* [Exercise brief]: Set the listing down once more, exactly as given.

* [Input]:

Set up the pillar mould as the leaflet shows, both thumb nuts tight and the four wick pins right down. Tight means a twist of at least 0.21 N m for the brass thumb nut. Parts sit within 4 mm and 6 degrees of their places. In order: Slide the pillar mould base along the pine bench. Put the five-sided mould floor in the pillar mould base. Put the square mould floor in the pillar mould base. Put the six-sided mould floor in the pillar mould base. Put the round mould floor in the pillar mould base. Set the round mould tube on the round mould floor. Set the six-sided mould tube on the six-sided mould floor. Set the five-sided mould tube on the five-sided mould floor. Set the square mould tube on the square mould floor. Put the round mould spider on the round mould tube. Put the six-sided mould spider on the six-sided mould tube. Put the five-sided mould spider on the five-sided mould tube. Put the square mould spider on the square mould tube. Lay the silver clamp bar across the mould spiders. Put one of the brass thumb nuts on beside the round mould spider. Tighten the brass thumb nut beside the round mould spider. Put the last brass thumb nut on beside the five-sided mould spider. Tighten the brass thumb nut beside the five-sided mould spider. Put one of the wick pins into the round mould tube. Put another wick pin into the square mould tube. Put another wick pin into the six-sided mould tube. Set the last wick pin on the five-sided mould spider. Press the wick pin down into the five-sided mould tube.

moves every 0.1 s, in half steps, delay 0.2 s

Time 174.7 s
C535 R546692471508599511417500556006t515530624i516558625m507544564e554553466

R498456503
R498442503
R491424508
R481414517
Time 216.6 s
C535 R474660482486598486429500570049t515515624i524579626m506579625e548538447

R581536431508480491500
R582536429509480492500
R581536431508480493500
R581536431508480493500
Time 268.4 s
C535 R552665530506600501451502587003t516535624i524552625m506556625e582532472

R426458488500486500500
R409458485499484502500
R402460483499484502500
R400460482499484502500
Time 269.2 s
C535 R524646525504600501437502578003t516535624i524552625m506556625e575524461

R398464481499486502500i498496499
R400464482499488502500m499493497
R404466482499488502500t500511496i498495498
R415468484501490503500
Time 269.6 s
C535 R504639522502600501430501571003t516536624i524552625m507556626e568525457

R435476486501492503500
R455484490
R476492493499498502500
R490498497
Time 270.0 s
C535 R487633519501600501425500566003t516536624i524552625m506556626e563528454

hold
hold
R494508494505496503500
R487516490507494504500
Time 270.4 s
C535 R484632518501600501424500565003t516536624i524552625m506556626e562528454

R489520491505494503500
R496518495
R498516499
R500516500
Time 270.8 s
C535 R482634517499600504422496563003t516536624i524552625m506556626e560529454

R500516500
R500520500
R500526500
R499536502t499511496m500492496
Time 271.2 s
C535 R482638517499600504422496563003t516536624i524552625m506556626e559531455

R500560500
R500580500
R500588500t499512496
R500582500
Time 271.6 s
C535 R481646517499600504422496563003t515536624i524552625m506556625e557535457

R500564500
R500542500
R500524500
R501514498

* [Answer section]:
Set up the pillar mould as the leaflet shows, both thumb nuts tight and the four wick pins right down. Tight means a twist of at least 0.21 N m for the brass thumb nut. Parts sit within 4 mm and 6 degrees of their places. In order: Slide the pillar mould base along the pine bench. Put the five-sided mould floor in the pillar mould base. Put the square mould floor in the pillar mould base. Put the six-sided mould floor in the pillar mould base. Put the round mould floor in the pillar mould base. Set the round mould tube on the round mould floor. Set the six-sided mould tube on the six-sided mould floor. Set the five-sided mould tube on the five-sided mould floor. Set the square mould tube on the square mould floor. Put the round mould spider on the round mould tube. Put the six-sided mould spider on the six-sided mould tube. Put the five-sided mould spider on the five-sided mould tube. Put the square mould spider on the square mould tube. Lay the silver clamp bar across the mould spiders. Put one of the brass thumb nuts on beside the round mould spider. Tighten the brass thumb nut beside the round mould spider. Put the last brass thumb nut on beside the five-sided mould spider. Tighten the brass thumb nut beside the five-sided mould spider. Put one of the wick pins into the round mould tube. Put another wick pin into the square mould tube. Put another wick pin into the six-sided mould tube. Set the last wick pin on the five-sided mould spider. Press the wick pin down into the five-sided mould tube.

moves every 0.1 s, in half steps, delay 0.2 s

Time 174.7 s
C535 R546692471508599511417500556006t515530624i516558625m507544564e554553466

R498456503
R498442503
R491424508
R481414517
Time 216.6 s
C535 R474660482486598486429500570049t515515624i524579626m506579625e548538447

R581536431508480491500
R582536429509480492500
R581536431508480493500
R581536431508480493500
Time 268.4 s
C535 R552665530506600501451502587003t516535624i524552625m506556625e582532472

R426458488500486500500
R409458485499484502500
R402460483499484502500
R400460482499484502500
Time 269.2 s
C535 R524646525504600501437502578003t516535624i524552625m506556625e575524461

R398464481499486502500i498496499
R400464482499488502500m499493497
R404466482499488502500t500511496i498495498
R415468484501490503500
Time 269.6 s
C535 R504639522502600501430501571003t516536624i524552625m507556626e568525457

R435476486501492503500
R455484490
R476492493499498502500
R490498497
Time 270.0 s
C535 R487633519501600501425500566003t516536624i524552625m506556626e563528454

hold
hold
R494508494505496503500
R487516490507494504500
Time 270.4 s
C535 R484632518501600501424500565003t516536624i524552625m506556626e562528454

R489520491505494503500
R496518495
R498516499
R500516500
Time 270.8 s
C535 R482634517499600504422496563003t516536624i524552625m506556626e560529454

R500516500
R500520500
R500526500
R499536502t499511496m500492496
Time 271.2 s
C535 R482638517499600504422496563003t516536624i524552625m506556626e559531455

R500560500
R500580500
R500588500t499512496
R500582500
Time 271.6 s
C535 R481646517499600504422496563003t515536624i524552625m506556625e557535457

R500564500
R500542500
R500524500
R501514498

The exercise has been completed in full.